Soldiers struggle to connect with civilians in this Oscar-nominated film.
A War, writer and director Tobias Lindholm’s gripping film about violent events in Afghanistan, is part combat thriller, part legal drama. The film centers on a group of soldiers from Denmark, which participated in NATO’s Afghanistan intervention from the beginning, in 2001. A War was a finalist for this year’s Foreign Language Film Oscar.
When the soldiers and their commander, Claus (Pilou Asbæk), look at Afghans, they often do so through lenses of one kind or another: binoculars, rifle scopes, the cameras they use to document carnage. This may have a distancing effect. Certainly the soldiers operate at a remove from the civilians they’re protecting, and that could explain the lethal choice Claus makes at a critical moment.

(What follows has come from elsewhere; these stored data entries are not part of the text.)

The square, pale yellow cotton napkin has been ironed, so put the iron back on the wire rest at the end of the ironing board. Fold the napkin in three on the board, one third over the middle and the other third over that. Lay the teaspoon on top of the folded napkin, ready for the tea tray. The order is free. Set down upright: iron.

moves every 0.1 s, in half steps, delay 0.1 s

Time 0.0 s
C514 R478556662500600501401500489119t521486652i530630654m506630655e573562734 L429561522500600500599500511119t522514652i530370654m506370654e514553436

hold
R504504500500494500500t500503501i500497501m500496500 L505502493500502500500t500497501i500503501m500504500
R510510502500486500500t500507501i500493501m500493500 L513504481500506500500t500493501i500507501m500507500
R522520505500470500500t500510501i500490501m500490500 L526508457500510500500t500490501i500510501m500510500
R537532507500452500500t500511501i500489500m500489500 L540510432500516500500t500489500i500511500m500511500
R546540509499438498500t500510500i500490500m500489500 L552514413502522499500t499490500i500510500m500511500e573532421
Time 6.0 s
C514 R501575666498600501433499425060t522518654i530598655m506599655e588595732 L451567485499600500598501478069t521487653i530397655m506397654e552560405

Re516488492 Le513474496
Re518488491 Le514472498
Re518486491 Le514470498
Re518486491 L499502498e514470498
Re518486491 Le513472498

As the film begins, soldiers are on patrol in an Afghan province, and Claus monitors them via radio. One is killed in an attack. This is a brutally gory scene, and shaky handheld cameras capture it and other combat sequences with documentary urgency. Afterward, Claus’ men are shaken, and he announces that he will begin accompanying them on patrols.
Meanwhile, in Denmark, Claus’ wife, Maria (Tuva Novotny), raises their three young children. She’s a doting mother, and we see her lose patience only once, when the middle child misbehaves. A boy of about 8, he seems to be acting out because of the strain caused by his father’s absence. The family members desperately want to be together again, and after a medical emergency involving the youngest child, Maria breaks down.

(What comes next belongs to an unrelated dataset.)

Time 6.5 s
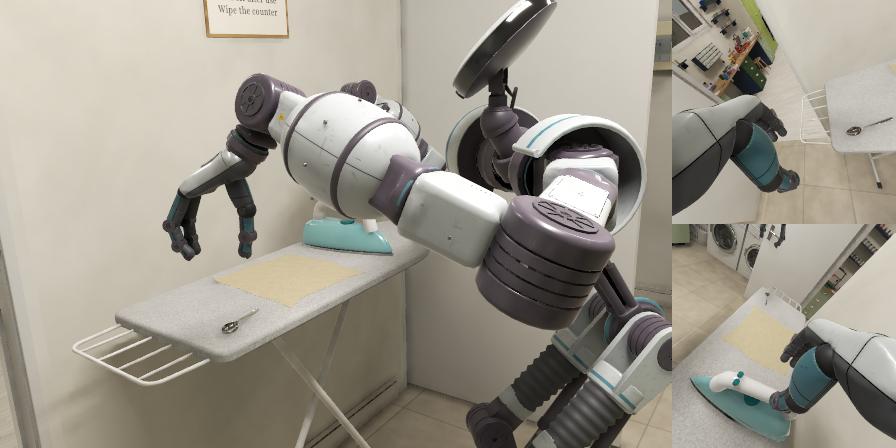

Communications between the soldiers and their loved ones are difficult. Claus talks to his family in static-filled phone calls that sometimes are dropped and sometimes don’t happen as scheduled. In a video message, an injured soldier greets his comrades in Afghanistan by flipping through a series of cards. That scene, at once funny and wrenching, is a good example of the emotional complexity Lindholm finds in this material.

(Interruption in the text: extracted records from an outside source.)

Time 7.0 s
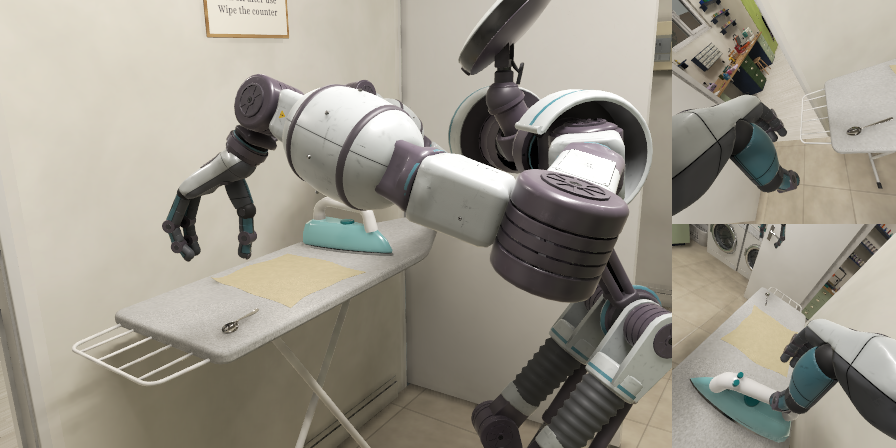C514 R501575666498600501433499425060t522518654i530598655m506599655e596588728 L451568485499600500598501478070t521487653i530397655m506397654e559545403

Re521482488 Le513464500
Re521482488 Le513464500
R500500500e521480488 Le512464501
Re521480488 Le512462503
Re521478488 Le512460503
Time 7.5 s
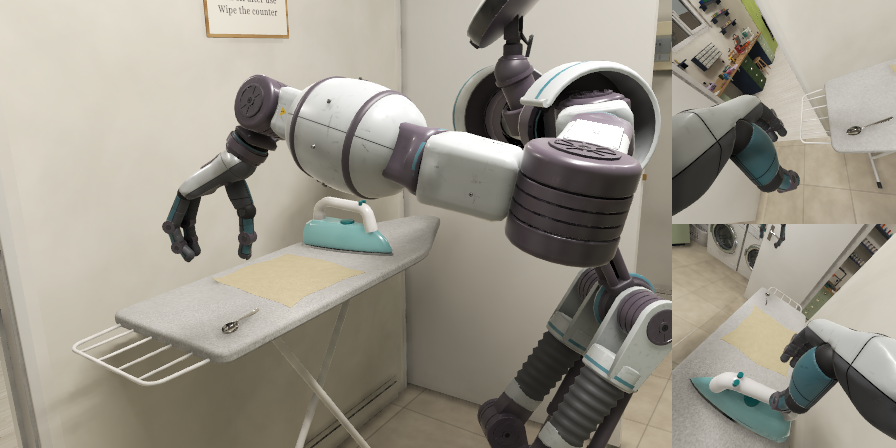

The soldiers likewise have trouble communicating with Afghan civilians. Mediated by interpreters, their conversations are emotional and confusing, and Claus struggles to connect. The civilians’ wellbeing is the reason the soldiers are there, as Claus says at a briefing, but civilians and combatants aren’t easy to tell apart in this phase of the conflict, when people detonating roadside bombs do so remotely, invisibly.
The drama hangs on a quick decision Claus makes during a firefight. Desperate to evacuate a wounded soldier, he orders deadly airstrikes on a structure that, it turns out, houses civilians, including children. He is charged with war crimes and sent home to Denmark for the trial. Claus is relieved to be back, even as he agonizes over his decision and the court proceeding.
In a scene near the end, Claus’ oldest child, an adolescent girl, asks him whether it’s true that he killed children. This is heartbreaking. Claus has come home and is now able to meet an essential parental commitment: being present for his children. But now he struggles with meeting another one: being honest with them.